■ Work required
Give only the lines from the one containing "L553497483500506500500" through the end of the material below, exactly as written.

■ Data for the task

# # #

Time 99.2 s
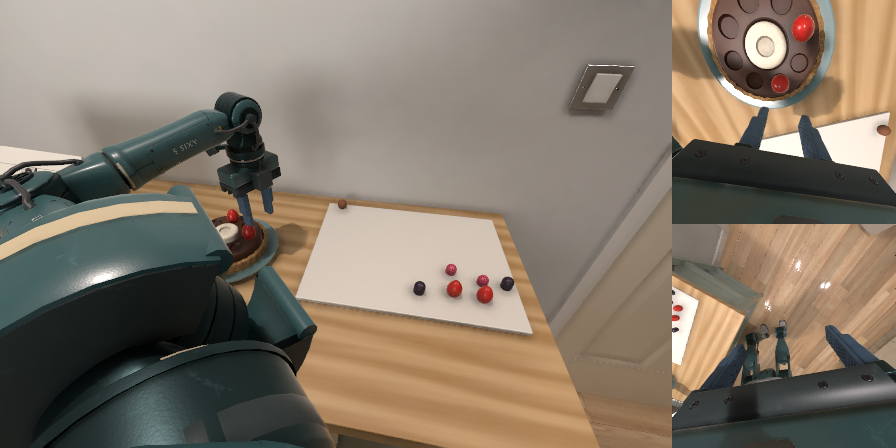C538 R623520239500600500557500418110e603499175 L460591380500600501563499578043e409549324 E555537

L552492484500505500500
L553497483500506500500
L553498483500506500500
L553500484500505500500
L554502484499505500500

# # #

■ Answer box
L553497483500506500500
L553498483500506500500
L553500484500505500500
L554502484499505500500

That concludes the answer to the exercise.